Cuando una pareja se separa, una de las mayores preocupaciones de los padres es saber qué pasará con sus hijos. En ese momento suelen aparecer dos palabras que, aunque están relacionadas, significan cosas distintas: patria potestad y tenencia.
La confusión es comprensible. Algunos padres creen que, si un juez decide que el hijo vivirá con el otro progenitor, automáticamente perderán la patria potestad. Esto no es así.
La patria potestad es el conjunto de derechos y deberes que tienen los padres respecto de sus hijos menores. Comprende, entre otros aspectos, velar por su desarrollo, proporcionarles alimentos y educación, participar en su formación, representarlos y procurar su bienestar. No desaparece simplemente porque los padres se separen. El Código de los Niños y Adolescentes establece expresamente que la separación convencional y el divorcio ulterior no suspenden, por sí solos, el ejercicio de la patria potestad.
La tenencia es otra cosa. Tiene que ver con quién se hace cargo de la convivencia y del cuidado cotidiano del hijo.
Esta diferencia tiene consecuencias prácticas muy importantes. Un padre puede no tener la tenencia exclusiva de su hijo y, sin embargo, continuar ejerciendo la patria potestad. Puede seguir teniendo derechos y obligaciones respecto de su educación, salud, formación y bienestar.
Además, desde la Ley 31590, la tenencia compartida tiene un papel central en nuestra legislación. Cuando los padres están separados, la ley establece que la tenencia sea asumida por ambos, salvo que ello no sea posible o resulte perjudicial para el menor. Si no existe acuerdo, el juez debe considerar la tenencia compartida como primera opción y solo excepcionalmente disponer la tenencia exclusiva de uno de los padres, teniendo siempre presente el interés superior del niño.
Pero aquí aparece una pregunta más delicada: ¿puede un padre perder la patria potestad?
La respuesta es sí, pero no por cualquier motivo.

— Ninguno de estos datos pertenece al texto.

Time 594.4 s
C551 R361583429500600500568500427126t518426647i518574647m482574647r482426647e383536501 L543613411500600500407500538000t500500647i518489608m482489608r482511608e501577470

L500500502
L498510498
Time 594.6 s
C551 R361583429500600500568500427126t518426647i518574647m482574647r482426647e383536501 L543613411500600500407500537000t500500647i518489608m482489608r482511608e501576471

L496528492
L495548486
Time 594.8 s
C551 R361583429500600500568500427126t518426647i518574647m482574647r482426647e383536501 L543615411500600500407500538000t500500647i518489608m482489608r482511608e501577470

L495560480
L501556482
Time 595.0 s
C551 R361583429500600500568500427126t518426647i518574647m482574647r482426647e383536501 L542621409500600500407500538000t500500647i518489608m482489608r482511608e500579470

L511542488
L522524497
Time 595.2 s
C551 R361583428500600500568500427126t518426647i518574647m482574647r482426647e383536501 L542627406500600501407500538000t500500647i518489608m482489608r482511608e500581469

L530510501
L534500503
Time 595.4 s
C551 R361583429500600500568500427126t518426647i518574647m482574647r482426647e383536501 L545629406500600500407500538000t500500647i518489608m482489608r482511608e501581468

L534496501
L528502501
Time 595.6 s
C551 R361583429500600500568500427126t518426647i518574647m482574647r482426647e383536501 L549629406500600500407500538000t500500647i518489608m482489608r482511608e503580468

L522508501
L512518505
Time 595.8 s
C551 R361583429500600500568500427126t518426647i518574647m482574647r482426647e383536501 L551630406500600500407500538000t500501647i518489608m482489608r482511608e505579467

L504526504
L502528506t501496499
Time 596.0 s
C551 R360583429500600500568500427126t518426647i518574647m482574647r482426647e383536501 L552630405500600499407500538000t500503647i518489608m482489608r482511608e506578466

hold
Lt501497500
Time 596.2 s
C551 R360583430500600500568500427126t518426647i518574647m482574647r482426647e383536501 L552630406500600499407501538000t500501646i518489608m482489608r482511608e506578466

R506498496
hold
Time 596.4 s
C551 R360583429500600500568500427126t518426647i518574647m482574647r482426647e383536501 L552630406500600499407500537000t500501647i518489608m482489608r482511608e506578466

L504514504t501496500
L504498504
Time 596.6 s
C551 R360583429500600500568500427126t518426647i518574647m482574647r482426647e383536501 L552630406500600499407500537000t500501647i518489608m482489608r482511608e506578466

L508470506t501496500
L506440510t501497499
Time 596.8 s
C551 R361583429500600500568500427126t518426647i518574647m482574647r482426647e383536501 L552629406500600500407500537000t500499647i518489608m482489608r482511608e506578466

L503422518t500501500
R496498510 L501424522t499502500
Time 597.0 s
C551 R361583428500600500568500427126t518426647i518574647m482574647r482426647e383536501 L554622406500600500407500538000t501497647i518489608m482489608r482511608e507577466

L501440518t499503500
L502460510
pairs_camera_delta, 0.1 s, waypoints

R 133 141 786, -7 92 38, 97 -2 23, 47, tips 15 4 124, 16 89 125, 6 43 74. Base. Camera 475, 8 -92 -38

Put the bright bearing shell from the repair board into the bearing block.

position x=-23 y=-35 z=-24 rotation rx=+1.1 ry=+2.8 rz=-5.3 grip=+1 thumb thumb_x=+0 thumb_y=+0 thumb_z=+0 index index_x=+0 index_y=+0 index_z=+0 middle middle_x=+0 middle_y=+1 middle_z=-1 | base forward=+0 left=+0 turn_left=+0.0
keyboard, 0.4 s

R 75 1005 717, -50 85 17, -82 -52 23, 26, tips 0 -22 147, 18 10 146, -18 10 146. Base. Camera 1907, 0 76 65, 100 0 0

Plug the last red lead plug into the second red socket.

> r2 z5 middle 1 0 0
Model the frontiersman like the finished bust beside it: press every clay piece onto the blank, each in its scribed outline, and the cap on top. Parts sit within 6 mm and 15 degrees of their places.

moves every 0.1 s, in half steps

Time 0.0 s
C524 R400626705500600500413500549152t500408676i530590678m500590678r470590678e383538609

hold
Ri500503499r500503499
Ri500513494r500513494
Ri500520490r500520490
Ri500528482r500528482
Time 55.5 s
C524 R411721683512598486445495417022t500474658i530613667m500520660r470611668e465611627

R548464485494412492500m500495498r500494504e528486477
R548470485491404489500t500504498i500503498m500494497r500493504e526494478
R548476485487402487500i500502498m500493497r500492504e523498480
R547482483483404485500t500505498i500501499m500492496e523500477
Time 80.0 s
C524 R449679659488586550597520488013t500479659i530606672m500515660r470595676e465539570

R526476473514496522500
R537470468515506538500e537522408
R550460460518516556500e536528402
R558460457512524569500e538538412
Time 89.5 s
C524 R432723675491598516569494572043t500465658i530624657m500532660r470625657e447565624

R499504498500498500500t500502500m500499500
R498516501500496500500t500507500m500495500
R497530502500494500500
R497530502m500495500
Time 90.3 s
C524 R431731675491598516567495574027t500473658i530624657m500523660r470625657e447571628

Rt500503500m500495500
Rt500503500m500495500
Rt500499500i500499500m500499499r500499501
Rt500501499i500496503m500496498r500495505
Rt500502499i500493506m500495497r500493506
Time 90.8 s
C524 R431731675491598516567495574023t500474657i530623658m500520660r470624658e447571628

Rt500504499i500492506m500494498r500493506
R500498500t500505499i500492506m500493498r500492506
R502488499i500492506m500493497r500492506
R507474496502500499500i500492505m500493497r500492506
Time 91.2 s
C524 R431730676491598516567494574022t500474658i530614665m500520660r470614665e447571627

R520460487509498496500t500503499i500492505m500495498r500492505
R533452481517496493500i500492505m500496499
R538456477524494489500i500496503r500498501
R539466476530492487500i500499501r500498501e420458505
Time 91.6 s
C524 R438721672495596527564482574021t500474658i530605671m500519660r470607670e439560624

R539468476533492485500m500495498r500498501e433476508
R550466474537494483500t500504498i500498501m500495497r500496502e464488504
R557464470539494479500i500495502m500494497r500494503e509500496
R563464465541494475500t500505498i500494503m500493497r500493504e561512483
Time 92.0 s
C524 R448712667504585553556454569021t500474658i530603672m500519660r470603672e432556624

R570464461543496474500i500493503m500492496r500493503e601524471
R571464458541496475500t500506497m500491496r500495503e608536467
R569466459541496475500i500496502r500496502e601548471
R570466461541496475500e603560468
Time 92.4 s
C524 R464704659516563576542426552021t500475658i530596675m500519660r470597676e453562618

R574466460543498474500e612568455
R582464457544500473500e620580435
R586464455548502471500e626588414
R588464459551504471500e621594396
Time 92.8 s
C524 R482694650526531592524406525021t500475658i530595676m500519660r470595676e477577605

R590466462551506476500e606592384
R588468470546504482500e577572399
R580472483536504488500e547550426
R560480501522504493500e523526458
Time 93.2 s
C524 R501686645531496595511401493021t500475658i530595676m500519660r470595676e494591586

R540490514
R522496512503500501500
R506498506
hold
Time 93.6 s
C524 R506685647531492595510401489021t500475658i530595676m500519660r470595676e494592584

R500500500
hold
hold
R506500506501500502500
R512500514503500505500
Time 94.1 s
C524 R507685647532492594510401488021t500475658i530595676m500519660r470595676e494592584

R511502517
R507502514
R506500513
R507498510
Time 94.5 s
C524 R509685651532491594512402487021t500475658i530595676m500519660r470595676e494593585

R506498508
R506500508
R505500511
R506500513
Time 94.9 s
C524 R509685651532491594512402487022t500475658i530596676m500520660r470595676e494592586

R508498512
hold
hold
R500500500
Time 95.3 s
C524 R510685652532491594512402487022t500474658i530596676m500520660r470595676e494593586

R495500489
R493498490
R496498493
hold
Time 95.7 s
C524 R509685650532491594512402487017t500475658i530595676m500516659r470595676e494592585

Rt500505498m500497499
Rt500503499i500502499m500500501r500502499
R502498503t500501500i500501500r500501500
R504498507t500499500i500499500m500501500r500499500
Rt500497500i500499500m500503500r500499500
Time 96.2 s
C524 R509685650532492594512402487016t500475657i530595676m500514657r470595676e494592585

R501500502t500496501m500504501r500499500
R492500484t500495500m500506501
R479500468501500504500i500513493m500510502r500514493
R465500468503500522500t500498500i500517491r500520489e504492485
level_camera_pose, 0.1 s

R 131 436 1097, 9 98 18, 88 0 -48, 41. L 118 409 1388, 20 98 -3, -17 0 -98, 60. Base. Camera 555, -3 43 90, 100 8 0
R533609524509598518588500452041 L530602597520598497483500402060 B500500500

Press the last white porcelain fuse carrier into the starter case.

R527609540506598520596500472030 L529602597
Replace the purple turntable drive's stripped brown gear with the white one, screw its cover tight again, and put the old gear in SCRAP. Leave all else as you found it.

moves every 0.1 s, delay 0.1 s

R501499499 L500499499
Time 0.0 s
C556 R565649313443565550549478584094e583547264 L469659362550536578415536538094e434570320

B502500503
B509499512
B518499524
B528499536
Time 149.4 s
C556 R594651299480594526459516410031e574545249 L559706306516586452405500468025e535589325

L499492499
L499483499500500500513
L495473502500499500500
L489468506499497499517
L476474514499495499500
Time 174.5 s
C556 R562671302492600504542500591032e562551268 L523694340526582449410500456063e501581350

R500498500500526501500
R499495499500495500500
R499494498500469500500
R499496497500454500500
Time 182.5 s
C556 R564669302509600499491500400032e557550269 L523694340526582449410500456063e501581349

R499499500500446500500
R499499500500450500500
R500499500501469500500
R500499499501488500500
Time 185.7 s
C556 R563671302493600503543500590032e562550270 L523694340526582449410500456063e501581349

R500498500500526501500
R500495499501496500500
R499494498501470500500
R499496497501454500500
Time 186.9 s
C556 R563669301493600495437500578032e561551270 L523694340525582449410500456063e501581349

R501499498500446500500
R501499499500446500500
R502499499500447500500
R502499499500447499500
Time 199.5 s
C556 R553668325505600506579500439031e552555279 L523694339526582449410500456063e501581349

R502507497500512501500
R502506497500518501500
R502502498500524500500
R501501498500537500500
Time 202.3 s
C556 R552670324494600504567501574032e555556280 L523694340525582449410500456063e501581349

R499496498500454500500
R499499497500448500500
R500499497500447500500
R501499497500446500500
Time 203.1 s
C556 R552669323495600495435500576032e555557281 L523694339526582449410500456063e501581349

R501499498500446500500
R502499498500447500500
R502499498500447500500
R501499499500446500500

La pérdida de la patria potestad es una medida mucho más grave que perder la tenencia. El Código contempla situaciones específicas, como la declaración judicial de abandono, la condena por delito doloso cometido en agravio o perjuicio de los hijos y la reincidencia en determinadas conductas graves que previamente pueden haber generado la suspensión de la patria potestad.
Por eso, una separación conflictiva, una discusión entre los padres o incluso una decisión judicial que otorgue la tenencia exclusiva a uno de ellos no significa, por sí sola, que el otro haya perdido la patria potestad.
También debemos diferenciar la pérdida de la suspensión. La suspensión supone que el padre deja temporalmente de ejercer la patria potestad mientras subsista la causa que la originó. De hecho, la ley permite solicitar su restitución cuando dicha causa desaparece, siempre que ello resulte conveniente para el niño.
En mi experiencia profesional, esta diferencia suele ser especialmente importante cuando los padres utilizan el proceso de tenencia como una batalla personal. Tener la tenencia no convierte a uno de ellos en “dueño” del hijo ni coloca al otro en la condición de un simple visitante.
Cuando existe tenencia exclusiva, el juez debe establecer un régimen de visitas para el padre que no la tiene. Y cuando corresponde una tenencia compartida, ambos padres tienen igualdad de derechos para tomar decisiones relacionadas con la educación, crianza, formación y protección del hijo.
Por eso, la pregunta no debería ser cuál de los padres “gana” la tenencia. La verdadera pregunta es qué organización familiar protege mejor al niño.
La patria potestad pertenece a una dimensión más amplia de la relación entre padres e hijos. La tenencia, en cambio, se refiere principalmente a su cuidado y convivencia.
Entender esta diferencia ayuda a evitar muchos conflictos innecesarios. Una separación puede poner fin a una relación de pareja, pero no debería poner fin a la responsabilidad de ser padres.
En Derecho de Familia, perder la tenencia no significa perder a un hijo. Y ejercer la patria potestad tampoco significa tener derecho a decidir unilateralmente sobre su vida. Por encima de los intereses de ambos padres existe un principio que debe orientar cualquier decisión: el interés superior del niño.